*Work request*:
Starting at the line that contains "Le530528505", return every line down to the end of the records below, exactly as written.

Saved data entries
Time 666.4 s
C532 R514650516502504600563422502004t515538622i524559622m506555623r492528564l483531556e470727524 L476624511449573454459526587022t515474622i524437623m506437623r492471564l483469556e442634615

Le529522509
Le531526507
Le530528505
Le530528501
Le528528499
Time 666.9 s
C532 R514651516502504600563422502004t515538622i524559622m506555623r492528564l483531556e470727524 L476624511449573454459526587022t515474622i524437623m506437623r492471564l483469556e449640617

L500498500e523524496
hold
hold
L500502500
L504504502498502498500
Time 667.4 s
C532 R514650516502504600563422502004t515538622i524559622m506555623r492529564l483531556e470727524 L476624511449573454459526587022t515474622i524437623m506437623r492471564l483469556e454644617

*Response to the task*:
Le530528505
Le530528501
Le528528499
Time 666.9 s
C532 R514651516502504600563422502004t515538622i524559622m506555623r492528564l483531556e470727524 L476624511449573454459526587022t515474622i524437623m506437623r492471564l483469556e449640617

L500498500e523524496
hold
hold
L500502500
L504504502498502498500
Time 667.4 s
C532 R514650516502504600563422502004t515538622i524559622m506555623r492529564l483531556e470727524 L476624511449573454459526587022t515474622i524437623m506437623r492471564l483469556e454644617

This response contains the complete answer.